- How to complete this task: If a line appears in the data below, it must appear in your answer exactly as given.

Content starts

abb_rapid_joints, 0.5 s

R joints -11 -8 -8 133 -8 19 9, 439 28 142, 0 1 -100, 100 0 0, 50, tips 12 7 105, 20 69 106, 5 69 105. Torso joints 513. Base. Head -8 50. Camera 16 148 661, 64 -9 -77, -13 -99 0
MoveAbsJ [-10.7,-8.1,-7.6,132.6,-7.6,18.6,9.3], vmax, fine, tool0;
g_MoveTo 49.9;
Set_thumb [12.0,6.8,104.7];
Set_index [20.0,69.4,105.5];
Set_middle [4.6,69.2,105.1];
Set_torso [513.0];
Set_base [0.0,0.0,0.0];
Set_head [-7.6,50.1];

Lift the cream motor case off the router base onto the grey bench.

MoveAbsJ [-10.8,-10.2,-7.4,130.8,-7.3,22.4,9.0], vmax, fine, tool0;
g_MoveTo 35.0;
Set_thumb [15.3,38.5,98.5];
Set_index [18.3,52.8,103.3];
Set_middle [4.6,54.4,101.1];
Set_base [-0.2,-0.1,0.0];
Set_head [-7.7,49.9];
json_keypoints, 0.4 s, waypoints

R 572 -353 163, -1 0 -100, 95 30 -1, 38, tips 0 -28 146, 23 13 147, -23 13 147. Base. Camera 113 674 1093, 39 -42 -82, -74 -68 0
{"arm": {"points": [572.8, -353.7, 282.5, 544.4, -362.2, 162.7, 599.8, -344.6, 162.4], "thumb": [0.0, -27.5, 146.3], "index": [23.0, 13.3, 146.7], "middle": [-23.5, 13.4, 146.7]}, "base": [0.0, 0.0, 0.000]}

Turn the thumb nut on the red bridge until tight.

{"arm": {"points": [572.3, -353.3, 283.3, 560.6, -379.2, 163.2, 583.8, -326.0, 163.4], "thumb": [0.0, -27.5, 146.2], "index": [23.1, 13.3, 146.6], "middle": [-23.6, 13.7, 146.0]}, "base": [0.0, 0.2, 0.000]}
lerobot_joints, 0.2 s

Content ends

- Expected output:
abb_rapid_joints, 0.5 s

R joints -11 -8 -8 133 -8 19 9, 439 28 142, 0 1 -100, 100 0 0, 50, tips 12 7 105, 20 69 106, 5 69 105. Torso joints 513. Base. Head -8 50. Camera 16 148 661, 64 -9 -77, -13 -99 0
MoveAbsJ [-10.7,-8.1,-7.6,132.6,-7.6,18.6,9.3], vmax, fine, tool0;
g_MoveTo 49.9;
Set_thumb [12.0,6.8,104.7];
Set_index [20.0,69.4,105.5];
Set_middle [4.6,69.2,105.1];
Set_torso [513.0];
Set_base [0.0,0.0,0.0];
Set_head [-7.6,50.1];

Lift the cream motor case off the router base onto the grey bench.

MoveAbsJ [-10.8,-10.2,-7.4,130.8,-7.3,22.4,9.0], vmax, fine, tool0;
g_MoveTo 35.0;
Set_thumb [15.3,38.5,98.5];
Set_index [18.3,52.8,103.3];
Set_middle [4.6,54.4,101.1];
Set_base [-0.2,-0.1,0.0];
Set_head [-7.7,49.9];
json_keypoints, 0.4 s, waypoints

R 572 -353 163, -1 0 -100, 95 30 -1, 38, tips 0 -28 146, 23 13 147, -23 13 147. Base. Camera 113 674 1093, 39 -42 -82, -74 -68 0
{"arm": {"points": [572.8, -353.7, 282.5, 544.4, -362.2, 162.7, 599.8, -344.6, 162.4], "thumb": [0.0, -27.5, 146.3], "index": [23.0, 13.3, 146.7], "middle": [-23.5, 13.4, 146.7]}, "base": [0.0, 0.0, 0.000]}

Turn the thumb nut on the red bridge until tight.

{"arm": {"points": [572.3, -353.3, 283.3, 560.6, -379.2, 163.2, 583.8, -326.0, 163.4], "thumb": [0.0, -27.5, 146.2], "index": [23.1, 13.3, 146.6], "middle": [-23.6, 13.7, 146.0]}, "base": [0.0, 0.2, 0.000]}
lerobot_joints, 0.2 s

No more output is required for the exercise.